Finding out that a loved one has been assaulted is an extremely difficult thing to hear. No one wants to know that someone they care about was a victim of a violent crime. It is important to remember, that sexual assault and dating/domestic abuse are violence crimes. Sexual assault is not about sex or desire, it is about power and control. The person who is assaulted is never to blame, regardless of the circumstances. Feelings family members may have on hearing that a child, sister, brother, aunt, mother, uncle has been assaulted can range from anger to despair. Please know that there are resources out there to assist you. Below are some tips when supporting a loved one who has been assaulted.

1. Believe her or him! The greatest fear of rape survivors is that they will not be believed or that their experience will be minimized as not important.

2. Let the survivor know that whatever they did to survive the assault was the best thing to do. Validate that it must have been extremely scary.

3. Listen! Let her or him talk. Find a quiet place. Be patient.

4. Help her or him organize her or his thoughts, but let the survivor make her or his own decisions about how to proceed. The survivor needs to regain the feeling of control. Allow her or him to do that.

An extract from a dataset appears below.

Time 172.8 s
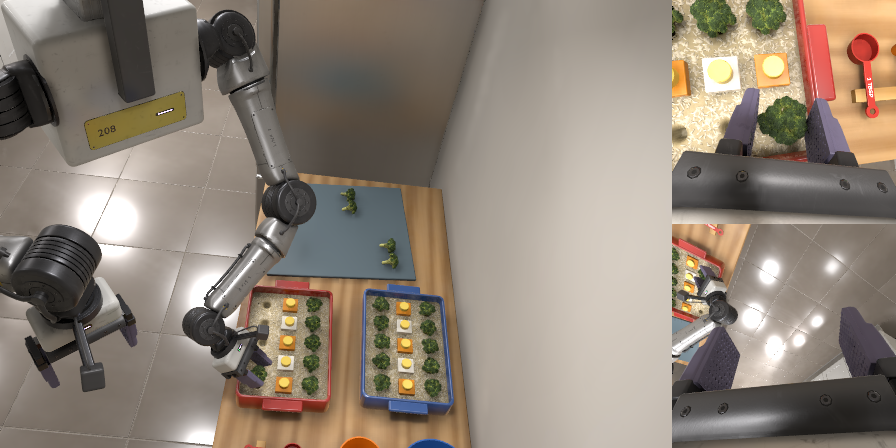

5. Reinforce that the rape was not her or his fault. Avoid questions that seem to blame the survivor’s actions. The only person who deserves the blame is the person who decided to commit the assault.

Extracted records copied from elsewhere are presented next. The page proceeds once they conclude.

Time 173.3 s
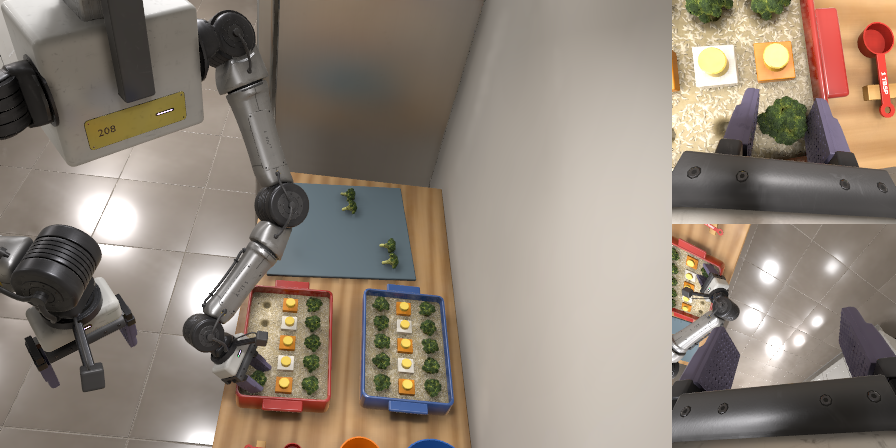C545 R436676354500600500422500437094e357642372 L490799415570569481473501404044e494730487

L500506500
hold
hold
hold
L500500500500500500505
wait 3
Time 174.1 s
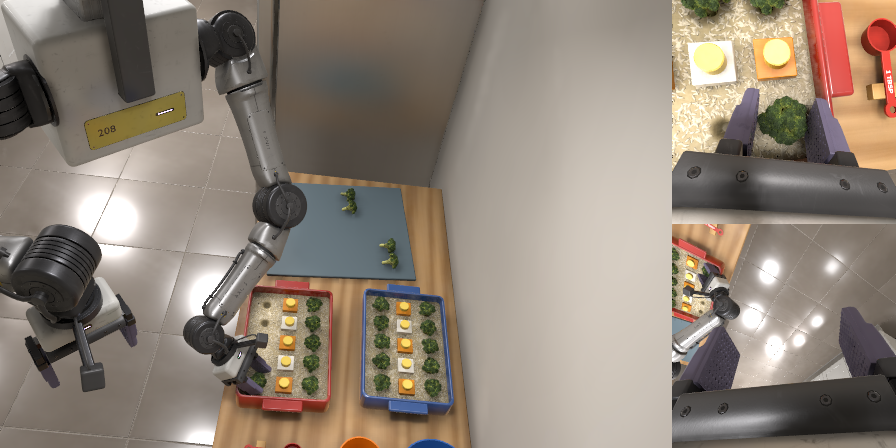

6. Give the survivor a secure place to sleep and offer companionship once she or he returns to her or his living quarters. Often the immediate response for a family member is to protect the survivor and hold her or him close (physically and metaphorically). It is really important that you resist this urge and let the survivor determine next steps.

7. Suggest calling a professionally trained rape crisis counselor or advocate.

8. If your loved one discloses the assault to you soon after it has happened, encourage her or him to preserve evidence. Caution her or him not to shower, eat, wash clothes or brush teeth. Forensic exams can be completed up to 96 hours after the assault, sometimes even up to 7 days later.

9. Get him or her medical assistance if she or he so chooses.

10. Comfort her or him and let her or him know that you will support them.

11. Help him or her get psychological and legal help if she or he so chooses.

12. Be available. Give your time and attention each time you are sought out.

13. Understand that you may start to feel stressed or frustrated as you support your loved one. Be sure to seek assistance for yourself too so that you have someone to talk to about how this has affected you. It is important that you do not take your anger, frustration, or sadness at the situation out on your loved one, as this can be very hurtful for both of you.

 

Secondary Trauma
Often when you support someone who has been through a scary and traumatic experience, it is possible for you as the helper to take on some of the trauma response. This is known as "secondary trauma" or "vicarious trauma". It is important when supporting someone through the emotional aftermath of an assault, that you don't forget about yourself. Take the time you need to maintain balance and self care.